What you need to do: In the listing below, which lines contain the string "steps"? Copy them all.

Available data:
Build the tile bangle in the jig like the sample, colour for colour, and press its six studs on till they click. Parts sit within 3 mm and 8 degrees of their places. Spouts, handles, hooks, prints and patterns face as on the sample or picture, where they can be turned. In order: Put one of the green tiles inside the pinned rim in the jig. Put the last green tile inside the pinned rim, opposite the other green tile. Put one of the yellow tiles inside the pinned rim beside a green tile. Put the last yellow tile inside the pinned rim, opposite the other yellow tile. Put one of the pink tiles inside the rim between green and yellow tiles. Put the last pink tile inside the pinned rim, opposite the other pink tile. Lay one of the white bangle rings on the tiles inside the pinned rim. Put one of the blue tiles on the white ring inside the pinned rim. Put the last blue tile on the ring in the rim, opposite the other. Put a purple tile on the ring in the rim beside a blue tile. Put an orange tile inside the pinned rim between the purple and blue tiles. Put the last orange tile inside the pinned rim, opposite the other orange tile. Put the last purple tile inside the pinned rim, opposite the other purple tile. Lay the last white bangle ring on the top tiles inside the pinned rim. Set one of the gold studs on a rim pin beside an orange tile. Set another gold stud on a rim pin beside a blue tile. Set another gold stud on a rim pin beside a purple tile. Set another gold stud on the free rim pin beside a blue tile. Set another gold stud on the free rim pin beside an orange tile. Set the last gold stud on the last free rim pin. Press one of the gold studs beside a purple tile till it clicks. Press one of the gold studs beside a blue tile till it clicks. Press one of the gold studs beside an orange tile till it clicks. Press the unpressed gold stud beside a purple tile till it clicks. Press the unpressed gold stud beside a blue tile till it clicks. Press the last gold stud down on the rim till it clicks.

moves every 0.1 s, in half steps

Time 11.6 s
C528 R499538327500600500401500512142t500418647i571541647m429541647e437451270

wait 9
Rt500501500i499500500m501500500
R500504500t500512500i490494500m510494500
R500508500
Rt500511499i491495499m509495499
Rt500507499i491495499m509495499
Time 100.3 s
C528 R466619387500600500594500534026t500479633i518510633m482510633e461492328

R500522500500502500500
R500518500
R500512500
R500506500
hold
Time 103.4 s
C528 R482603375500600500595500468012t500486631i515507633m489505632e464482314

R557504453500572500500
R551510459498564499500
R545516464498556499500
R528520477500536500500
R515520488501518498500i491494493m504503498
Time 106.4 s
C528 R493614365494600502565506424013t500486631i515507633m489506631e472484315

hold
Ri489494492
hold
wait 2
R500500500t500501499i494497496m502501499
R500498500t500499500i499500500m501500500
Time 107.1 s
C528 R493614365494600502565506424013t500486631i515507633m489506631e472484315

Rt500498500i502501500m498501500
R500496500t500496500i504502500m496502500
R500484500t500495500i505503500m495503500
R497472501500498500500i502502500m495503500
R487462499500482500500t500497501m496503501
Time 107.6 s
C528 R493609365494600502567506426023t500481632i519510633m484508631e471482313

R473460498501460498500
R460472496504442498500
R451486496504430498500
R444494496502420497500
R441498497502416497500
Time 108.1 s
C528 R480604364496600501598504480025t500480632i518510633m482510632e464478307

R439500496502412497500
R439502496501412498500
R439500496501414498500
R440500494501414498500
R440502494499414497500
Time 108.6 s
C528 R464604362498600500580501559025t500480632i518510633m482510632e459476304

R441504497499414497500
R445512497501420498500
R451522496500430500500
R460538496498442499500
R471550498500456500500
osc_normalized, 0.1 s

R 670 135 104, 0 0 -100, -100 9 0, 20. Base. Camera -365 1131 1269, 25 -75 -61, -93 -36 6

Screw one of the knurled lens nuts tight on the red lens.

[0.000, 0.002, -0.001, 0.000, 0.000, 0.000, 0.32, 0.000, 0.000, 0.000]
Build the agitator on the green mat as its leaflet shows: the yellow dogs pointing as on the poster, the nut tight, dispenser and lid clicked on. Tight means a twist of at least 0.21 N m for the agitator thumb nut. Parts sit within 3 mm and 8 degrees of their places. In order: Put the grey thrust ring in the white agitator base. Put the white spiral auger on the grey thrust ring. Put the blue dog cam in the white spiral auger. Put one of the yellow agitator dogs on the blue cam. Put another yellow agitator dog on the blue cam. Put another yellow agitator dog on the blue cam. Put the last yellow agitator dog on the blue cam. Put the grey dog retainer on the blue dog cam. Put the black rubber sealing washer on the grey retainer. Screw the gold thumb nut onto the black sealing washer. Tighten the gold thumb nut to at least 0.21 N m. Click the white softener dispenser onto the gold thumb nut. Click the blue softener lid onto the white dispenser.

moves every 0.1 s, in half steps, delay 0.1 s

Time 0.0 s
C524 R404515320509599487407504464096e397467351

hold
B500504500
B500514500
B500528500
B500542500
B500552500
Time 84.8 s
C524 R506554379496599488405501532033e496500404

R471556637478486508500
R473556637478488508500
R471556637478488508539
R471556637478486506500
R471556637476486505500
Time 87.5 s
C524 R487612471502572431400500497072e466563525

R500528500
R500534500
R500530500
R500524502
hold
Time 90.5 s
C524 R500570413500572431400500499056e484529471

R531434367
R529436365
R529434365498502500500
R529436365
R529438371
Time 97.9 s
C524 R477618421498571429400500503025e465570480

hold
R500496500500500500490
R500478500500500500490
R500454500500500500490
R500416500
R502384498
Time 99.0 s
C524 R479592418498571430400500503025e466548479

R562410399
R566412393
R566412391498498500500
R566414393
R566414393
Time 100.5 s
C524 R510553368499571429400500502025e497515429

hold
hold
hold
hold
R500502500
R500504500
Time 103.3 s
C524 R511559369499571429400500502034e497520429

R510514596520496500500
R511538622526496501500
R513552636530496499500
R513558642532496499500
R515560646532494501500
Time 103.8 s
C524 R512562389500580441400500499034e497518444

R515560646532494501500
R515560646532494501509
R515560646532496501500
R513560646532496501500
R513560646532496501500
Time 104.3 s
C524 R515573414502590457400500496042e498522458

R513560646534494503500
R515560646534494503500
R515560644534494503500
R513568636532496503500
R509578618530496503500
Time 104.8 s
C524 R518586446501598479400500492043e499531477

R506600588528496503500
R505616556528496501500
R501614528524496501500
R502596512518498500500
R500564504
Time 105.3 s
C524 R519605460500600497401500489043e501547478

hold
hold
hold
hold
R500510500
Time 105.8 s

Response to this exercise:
moves every 0.1 s, in half steps
moves every 0.1 s, in half steps, delay 0.1 s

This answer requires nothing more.